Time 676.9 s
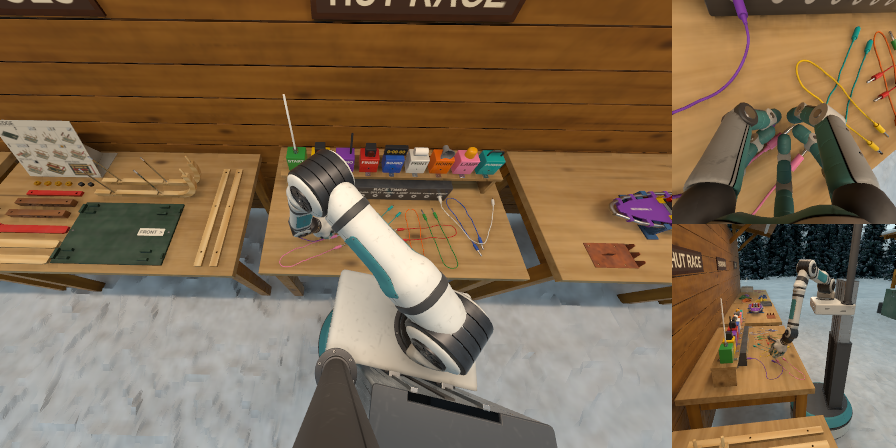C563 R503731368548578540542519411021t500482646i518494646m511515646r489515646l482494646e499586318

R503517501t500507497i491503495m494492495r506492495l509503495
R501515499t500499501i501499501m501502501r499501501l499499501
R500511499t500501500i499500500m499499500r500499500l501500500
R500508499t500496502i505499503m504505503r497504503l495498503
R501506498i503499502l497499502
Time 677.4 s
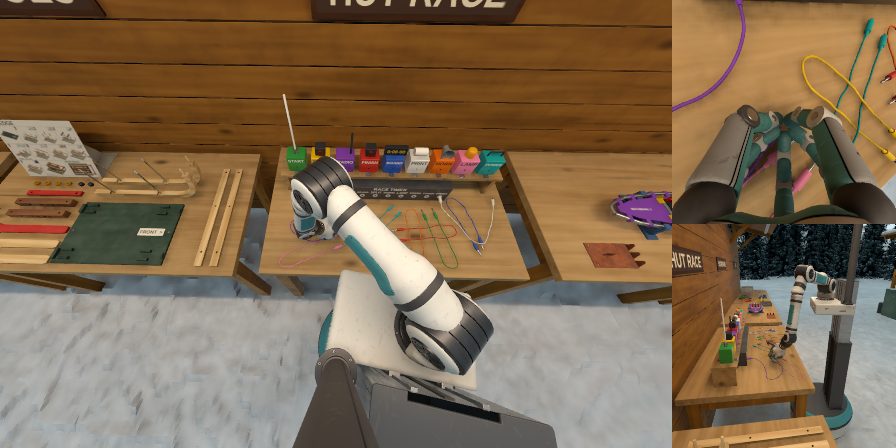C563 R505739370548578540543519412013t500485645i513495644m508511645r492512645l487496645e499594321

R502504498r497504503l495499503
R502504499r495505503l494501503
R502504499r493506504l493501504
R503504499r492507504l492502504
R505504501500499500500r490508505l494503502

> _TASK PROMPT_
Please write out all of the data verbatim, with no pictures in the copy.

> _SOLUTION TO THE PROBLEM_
Time 676.9 s
C563 R503731368548578540542519411021t500482646i518494646m511515646r489515646l482494646e499586318

R503517501t500507497i491503495m494492495r506492495l509503495
R501515499t500499501i501499501m501502501r499501501l499499501
R500511499t500501500i499500500m499499500r500499500l501500500
R500508499t500496502i505499503m504505503r497504503l495498503
R501506498i503499502l497499502
Time 677.4 s
C563 R505739370548578540543519412013t500485645i513495644m508511645r492512645l487496645e499594321

R502504498r497504503l495499503
R502504499r495505503l494501503
R502504499r493506504l493501504
R503504499r492507504l492502504
R505504501500499500500r490508505l494503502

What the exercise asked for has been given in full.